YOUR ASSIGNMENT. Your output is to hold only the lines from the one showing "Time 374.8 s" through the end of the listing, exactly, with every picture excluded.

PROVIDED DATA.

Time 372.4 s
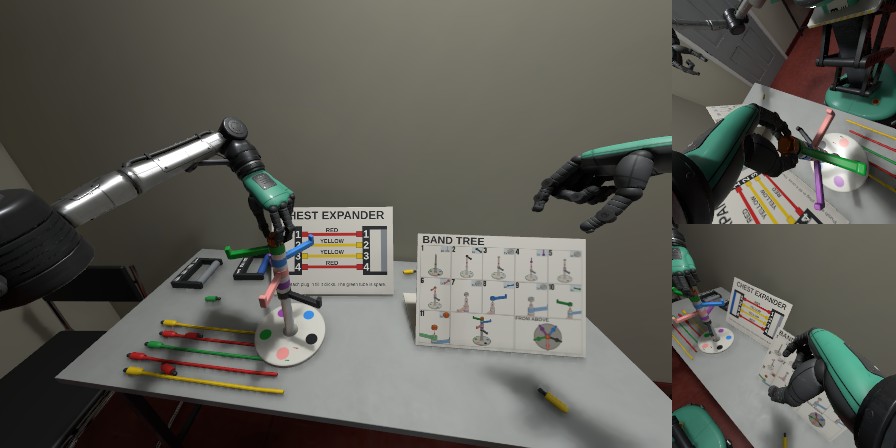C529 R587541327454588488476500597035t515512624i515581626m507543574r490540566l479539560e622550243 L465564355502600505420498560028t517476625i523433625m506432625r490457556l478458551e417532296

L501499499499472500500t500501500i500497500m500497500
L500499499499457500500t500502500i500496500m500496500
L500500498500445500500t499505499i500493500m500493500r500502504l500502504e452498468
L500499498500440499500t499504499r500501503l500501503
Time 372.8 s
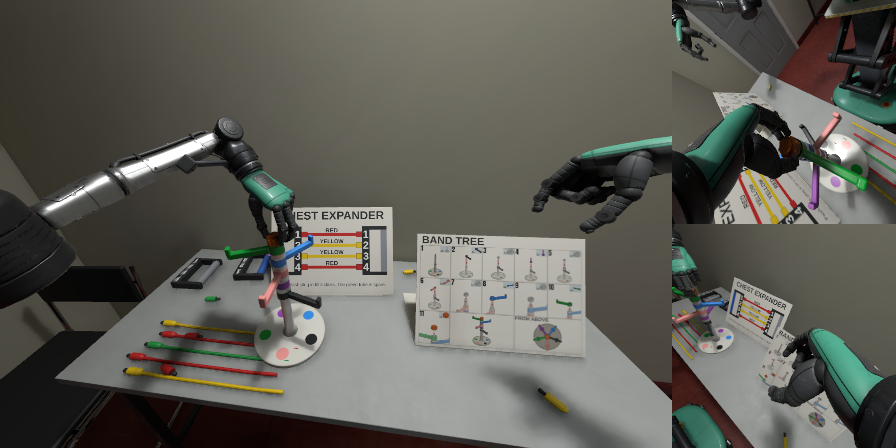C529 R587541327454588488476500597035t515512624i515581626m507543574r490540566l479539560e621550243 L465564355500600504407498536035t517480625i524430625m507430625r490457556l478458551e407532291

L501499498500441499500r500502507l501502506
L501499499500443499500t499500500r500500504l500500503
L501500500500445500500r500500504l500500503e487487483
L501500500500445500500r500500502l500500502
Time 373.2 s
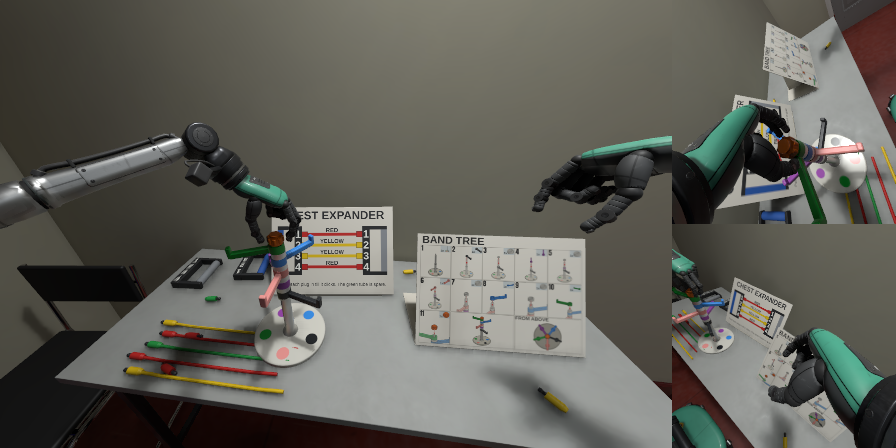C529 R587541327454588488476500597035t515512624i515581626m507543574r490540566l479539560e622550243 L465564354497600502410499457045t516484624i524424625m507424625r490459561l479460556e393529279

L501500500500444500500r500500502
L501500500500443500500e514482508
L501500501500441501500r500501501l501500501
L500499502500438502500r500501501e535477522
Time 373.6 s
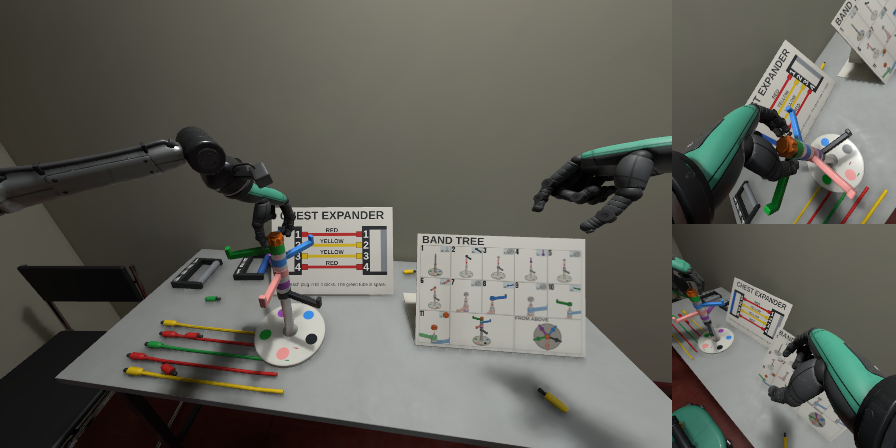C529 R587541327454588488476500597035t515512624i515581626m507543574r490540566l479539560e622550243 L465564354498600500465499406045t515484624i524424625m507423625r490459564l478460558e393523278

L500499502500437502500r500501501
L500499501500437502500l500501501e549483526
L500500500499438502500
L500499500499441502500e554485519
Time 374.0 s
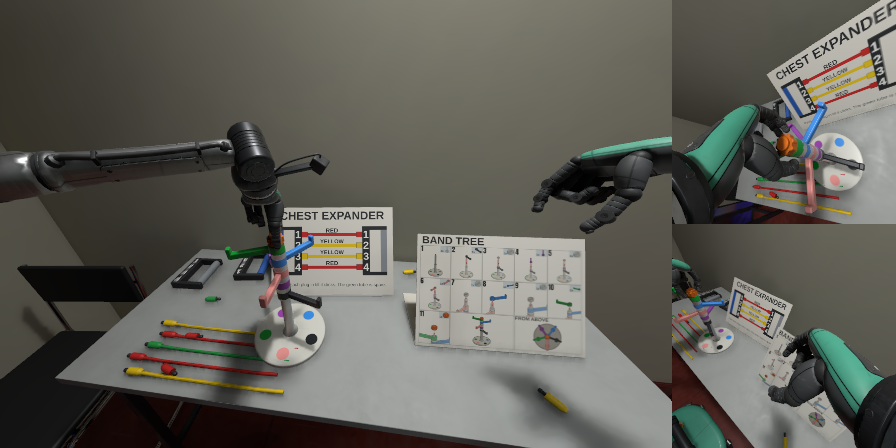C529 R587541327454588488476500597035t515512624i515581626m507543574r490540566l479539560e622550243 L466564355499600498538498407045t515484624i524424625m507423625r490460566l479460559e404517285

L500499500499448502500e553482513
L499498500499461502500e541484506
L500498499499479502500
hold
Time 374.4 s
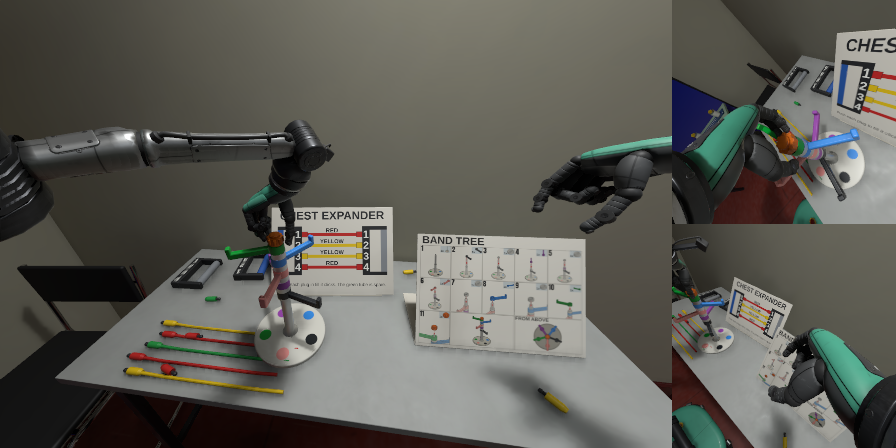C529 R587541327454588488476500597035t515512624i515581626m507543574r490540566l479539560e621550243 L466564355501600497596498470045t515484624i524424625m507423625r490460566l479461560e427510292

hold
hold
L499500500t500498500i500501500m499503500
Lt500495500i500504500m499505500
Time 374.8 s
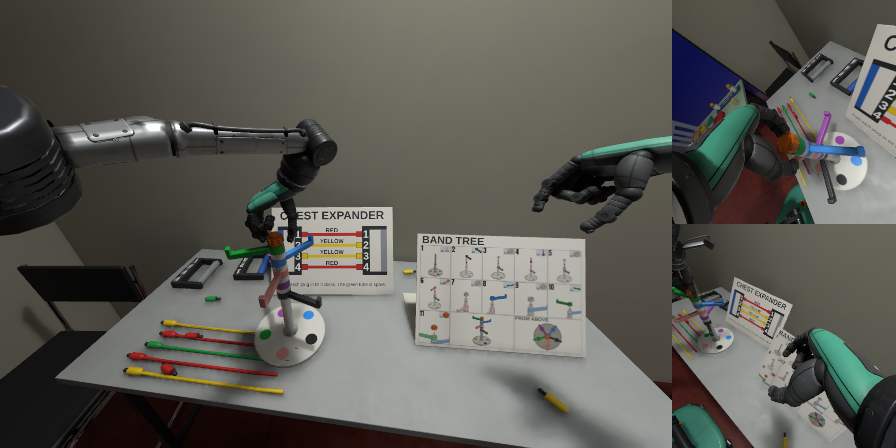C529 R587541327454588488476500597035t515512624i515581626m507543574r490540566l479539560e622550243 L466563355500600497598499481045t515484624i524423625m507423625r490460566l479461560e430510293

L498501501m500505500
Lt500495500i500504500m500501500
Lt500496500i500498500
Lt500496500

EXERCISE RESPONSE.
Time 374.8 s
C529 R587541327454588488476500597035t515512624i515581626m507543574r490540566l479539560e622550243 L466563355500600497598499481045t515484624i524423625m507423625r490460566l479461560e430510293

L498501501m500505500
Lt500495500i500504500m500501500
Lt500496500i500498500
Lt500496500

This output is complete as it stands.